Salah satu langkah nyata dilakukan melalui kegiatan penguatan spiritual yang bekerja sama dengan Kementerian Agama (Kemenag) Kabupaten Mojokerto.
Kegiatan ini digelar di Masjid At-Taubah Lapas Mojokerto dan diikuti dengan penuh antusias oleh para WBP. Program ini menjadi bagian dari pembinaan kepribadian berbasis keagamaan yang bertujuan memperkuat iman, memperbaiki akhlak, serta mempersiapkan warga binaan untuk kembali ke masyarakat dengan bekal nilai-nilai positif.
Para narasumber dari Kemenag Kabupaten Mojokerto memberikan materi keagamaan, tausiyah, dan motivasi.
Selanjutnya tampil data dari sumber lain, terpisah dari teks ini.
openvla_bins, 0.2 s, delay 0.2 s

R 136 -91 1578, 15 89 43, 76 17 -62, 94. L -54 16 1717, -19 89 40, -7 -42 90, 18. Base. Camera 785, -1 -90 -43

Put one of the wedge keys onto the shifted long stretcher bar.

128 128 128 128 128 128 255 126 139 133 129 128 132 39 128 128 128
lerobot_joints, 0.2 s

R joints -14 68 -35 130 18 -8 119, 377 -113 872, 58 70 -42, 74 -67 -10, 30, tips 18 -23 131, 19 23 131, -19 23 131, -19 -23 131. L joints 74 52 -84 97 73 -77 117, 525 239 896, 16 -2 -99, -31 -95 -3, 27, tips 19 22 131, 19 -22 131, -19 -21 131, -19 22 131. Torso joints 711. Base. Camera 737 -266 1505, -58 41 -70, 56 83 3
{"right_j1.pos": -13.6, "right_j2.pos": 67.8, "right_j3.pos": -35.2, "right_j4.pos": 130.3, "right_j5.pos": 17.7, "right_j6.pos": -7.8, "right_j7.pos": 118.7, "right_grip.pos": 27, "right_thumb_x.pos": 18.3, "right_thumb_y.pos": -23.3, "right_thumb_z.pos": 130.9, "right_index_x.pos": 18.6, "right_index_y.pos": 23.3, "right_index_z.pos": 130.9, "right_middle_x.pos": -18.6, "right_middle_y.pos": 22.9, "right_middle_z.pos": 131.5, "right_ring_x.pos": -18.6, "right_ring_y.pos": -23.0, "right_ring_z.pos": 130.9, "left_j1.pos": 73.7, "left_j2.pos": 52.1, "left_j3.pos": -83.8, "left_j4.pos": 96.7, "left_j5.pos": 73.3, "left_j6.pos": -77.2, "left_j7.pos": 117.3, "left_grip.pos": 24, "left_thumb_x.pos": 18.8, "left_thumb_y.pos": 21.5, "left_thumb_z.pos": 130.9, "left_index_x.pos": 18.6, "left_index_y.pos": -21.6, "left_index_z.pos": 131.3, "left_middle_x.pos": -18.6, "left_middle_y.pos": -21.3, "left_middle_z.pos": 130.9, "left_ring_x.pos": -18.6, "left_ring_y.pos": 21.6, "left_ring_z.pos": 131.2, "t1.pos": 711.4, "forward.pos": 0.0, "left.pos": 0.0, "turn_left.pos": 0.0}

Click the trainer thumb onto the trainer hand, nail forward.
Mereka menekankan pentingnya membangun kesadaran diri, memperkuat hubungan dengan Allah SWT, dan menerapkan ajaran agama dalam kehidupan sehari-hari, termasuk selama menjalani masa pembinaan di lapas.
Kalapas Mojokerto, Rudi Kristiawan, mengapresiasi sinergi dengan Kemenag dalam mendukung pembinaan spiritual bagi warga binaan.

Dengan adanya program penguatan spiritual ini, diharapkan warga binaan dapat semakin termotivasi untuk memperbaiki diri, memperkuat keimanan, dan mempersiapkan diri menjadi pribadi yang lebih baik ketika kembali ke tengah masyarakat. (tin/hdl)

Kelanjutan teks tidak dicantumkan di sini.